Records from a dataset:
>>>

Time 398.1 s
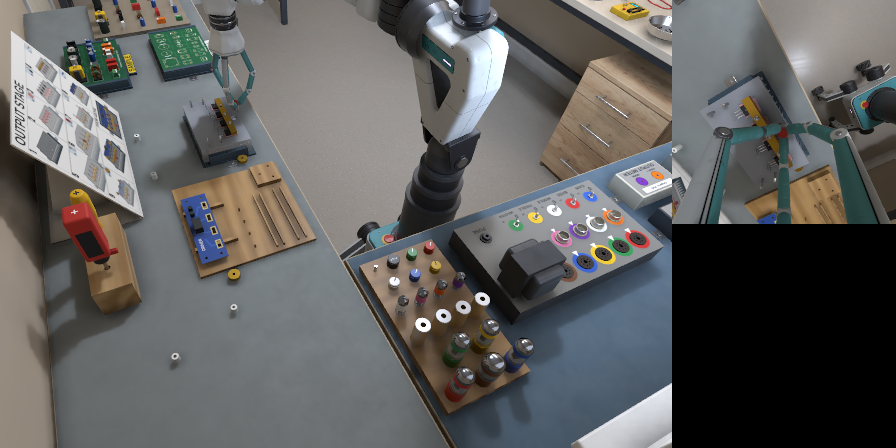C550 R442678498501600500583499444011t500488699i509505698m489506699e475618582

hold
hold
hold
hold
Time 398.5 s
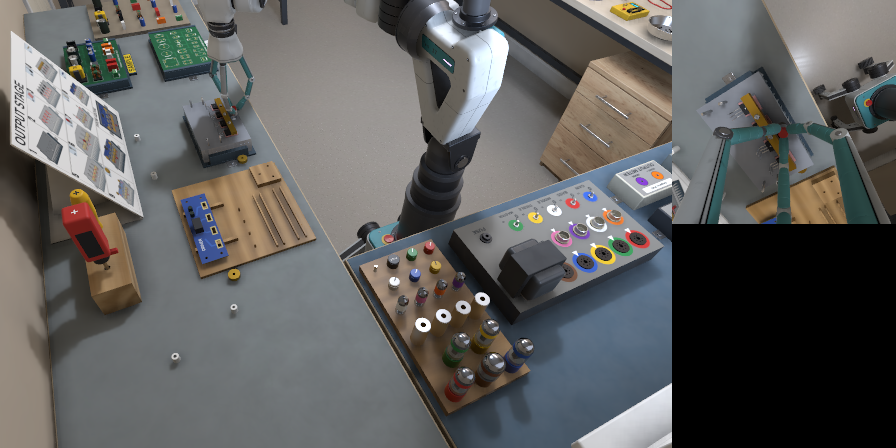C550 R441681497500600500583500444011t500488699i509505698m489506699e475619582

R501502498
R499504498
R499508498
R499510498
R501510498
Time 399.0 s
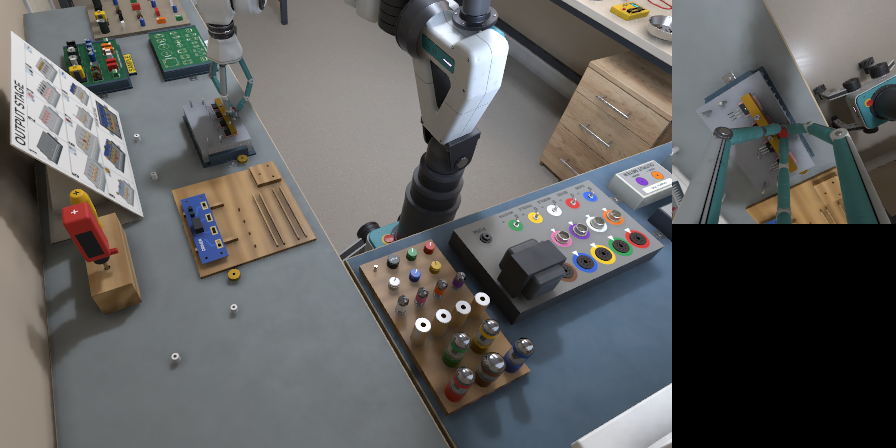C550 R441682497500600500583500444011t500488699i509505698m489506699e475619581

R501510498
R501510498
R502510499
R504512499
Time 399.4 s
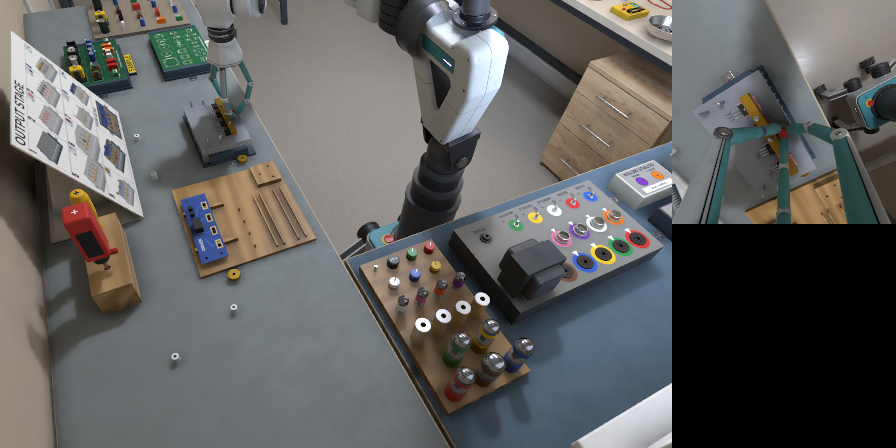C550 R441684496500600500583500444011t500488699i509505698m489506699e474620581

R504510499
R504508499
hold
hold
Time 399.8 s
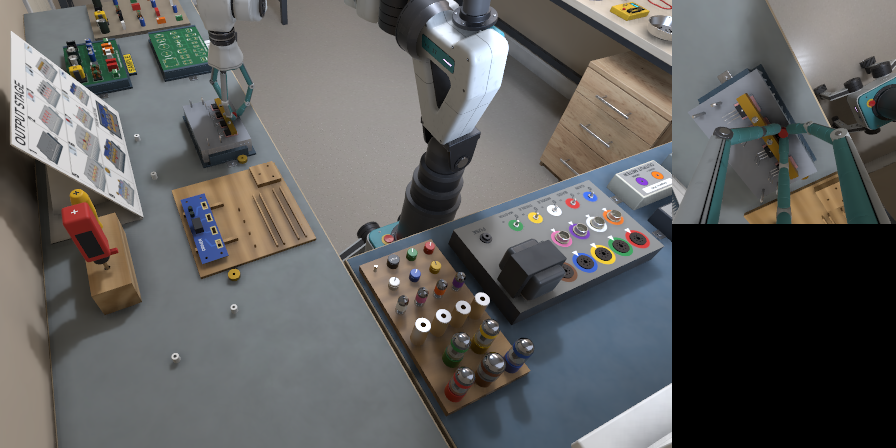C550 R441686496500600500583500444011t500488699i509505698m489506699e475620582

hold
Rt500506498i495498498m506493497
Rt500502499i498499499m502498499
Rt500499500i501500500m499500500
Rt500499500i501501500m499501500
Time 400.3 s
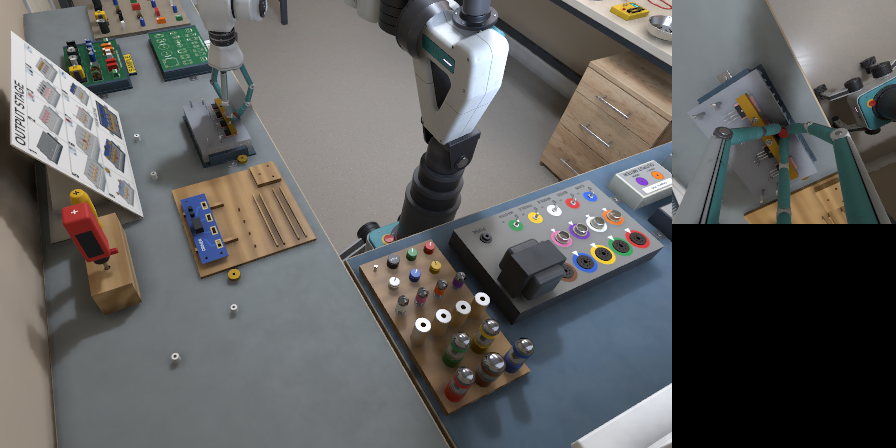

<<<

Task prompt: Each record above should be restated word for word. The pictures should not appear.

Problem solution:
Time 398.1 s
C550 R442678498501600500583499444011t500488699i509505698m489506699e475618582

hold
hold
hold
hold
Time 398.5 s
C550 R441681497500600500583500444011t500488699i509505698m489506699e475619582

R501502498
R499504498
R499508498
R499510498
R501510498
Time 399.0 s
C550 R441682497500600500583500444011t500488699i509505698m489506699e475619581

R501510498
R501510498
R502510499
R504512499
Time 399.4 s
C550 R441684496500600500583500444011t500488699i509505698m489506699e474620581

R504510499
R504508499
hold
hold
Time 399.8 s
C550 R441686496500600500583500444011t500488699i509505698m489506699e475620582

hold
Rt500506498i495498498m506493497
Rt500502499i498499499m502498499
Rt500499500i501500500m499500500
Rt500499500i501501500m499501500
Time 400.3 s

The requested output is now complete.